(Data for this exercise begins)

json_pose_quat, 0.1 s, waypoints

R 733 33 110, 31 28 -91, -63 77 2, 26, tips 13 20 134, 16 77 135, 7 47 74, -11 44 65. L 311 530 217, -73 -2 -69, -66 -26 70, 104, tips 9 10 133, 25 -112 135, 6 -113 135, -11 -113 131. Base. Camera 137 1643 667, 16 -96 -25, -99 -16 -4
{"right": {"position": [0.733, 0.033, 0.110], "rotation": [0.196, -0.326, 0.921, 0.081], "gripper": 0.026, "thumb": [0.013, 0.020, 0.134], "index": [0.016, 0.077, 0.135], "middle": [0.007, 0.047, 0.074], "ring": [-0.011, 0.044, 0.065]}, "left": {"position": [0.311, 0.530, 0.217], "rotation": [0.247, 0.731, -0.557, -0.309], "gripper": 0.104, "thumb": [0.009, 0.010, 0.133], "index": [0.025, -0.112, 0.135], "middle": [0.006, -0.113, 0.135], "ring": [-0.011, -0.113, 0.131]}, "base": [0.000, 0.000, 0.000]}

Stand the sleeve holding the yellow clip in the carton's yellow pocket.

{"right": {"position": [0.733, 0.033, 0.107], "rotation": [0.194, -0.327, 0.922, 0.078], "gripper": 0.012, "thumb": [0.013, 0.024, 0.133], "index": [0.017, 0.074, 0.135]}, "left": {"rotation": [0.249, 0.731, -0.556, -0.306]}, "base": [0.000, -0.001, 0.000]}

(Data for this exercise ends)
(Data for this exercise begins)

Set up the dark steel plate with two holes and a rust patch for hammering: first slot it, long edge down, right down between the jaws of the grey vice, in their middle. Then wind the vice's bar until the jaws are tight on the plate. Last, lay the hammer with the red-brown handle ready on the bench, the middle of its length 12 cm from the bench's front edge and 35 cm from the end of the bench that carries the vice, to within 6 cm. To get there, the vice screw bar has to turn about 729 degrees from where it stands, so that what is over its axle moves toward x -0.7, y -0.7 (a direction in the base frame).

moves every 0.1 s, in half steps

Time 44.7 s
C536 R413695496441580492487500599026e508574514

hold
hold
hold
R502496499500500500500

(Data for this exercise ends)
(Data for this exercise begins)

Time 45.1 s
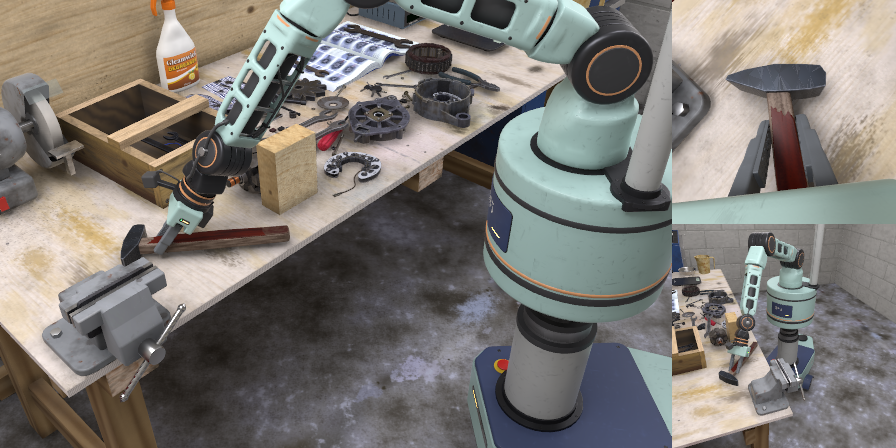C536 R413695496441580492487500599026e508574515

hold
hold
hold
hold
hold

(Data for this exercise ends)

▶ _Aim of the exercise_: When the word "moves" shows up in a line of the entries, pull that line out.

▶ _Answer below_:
Set up the dark steel plate with two holes and a rust patch for hammering: first slot it, long edge down, right down between the jaws of the grey vice, in their middle. Then wind the vice's bar until the jaws are tight on the plate. Last, lay the hammer with the red-brown handle ready on the bench, the middle of its length 12 cm from the bench's front edge and 35 cm from the end of the bench that carries the vice, to within 6 cm. To get there, the vice screw bar has to turn about 729 degrees from where it stands, so that what is over its axle moves toward x -0.7, y -0.7 (a direction in the base frame).
moves every 0.1 s, in half steps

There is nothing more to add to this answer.